Wednesday, November 5, 2008

Punnet Squares

Hello Everyone!

I know I've been away for a little while but I wanted to say thank you for all the get well emails and cards--you are all absolutely wonderful!!!

As we hit the holiday season and get ready to enter into a new year it's important that as businesswomen we continue to look forward to see what trends we need to get on board with and some that we need to jump off of before they hit the wall.

Abby Wilkerson with redpepper sent me a letter that I wanted to share with everyone. I think it's a wonderful way to remind us about not getting stuck in a rut and to continue to embrace and look for new improvements for our businesses and jobs.


Punnet Squares

I was in the sixth grade when we first began studying Punnet squares in science class. For those who have mercifully blocked out all memories of science class, Punnet squares are diagrams used by geneticists to determine the likelihood of an offspring having a particular gene by comparing the alleles of the two parents.

I never quite got the hang of Punnet squares.

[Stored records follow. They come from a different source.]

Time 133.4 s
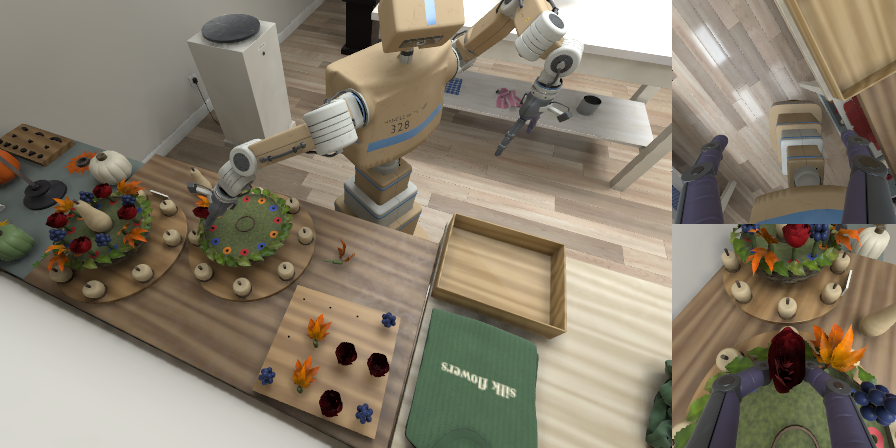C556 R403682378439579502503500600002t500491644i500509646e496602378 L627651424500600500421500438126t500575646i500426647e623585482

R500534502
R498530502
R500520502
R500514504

They seem deceptively simple, until you try to draw conclusions and ratios for acquiring green eyes (math is my other downfall – combining it with science was brutal). Luckily, Punnet squares were a very small portion of the test, so I never bothered really learning it. They reappeared almost every year after that, but again were a small portion of the test that I could make up for in the other sections. It took the fear of college biology before I sat down and figured them out.

Like me, organizations tend to believe that science is an option. It’s not. If you run ineffective ads, it doesn’t matter how you spin them – they don’t work. If your industry is changing because of a technological breakthrough, it doesn’t matter whether or not you believe in the breakthrough – it’s still there.

Kodak spent years ignoring the invention of the digital camera. The company ended up laying off 1/5 of its workforce, presumably because they believed that the digital camera wouldn’t catch on. I knew someone who refused to learn how to properly use a computer – she’d already learned to use a fax machine right before it went the way of the dodo bird. Why learn another skill that she was sure would be debunk?

Denying reality (and Punnet squares) rarely leads to a positive outcome.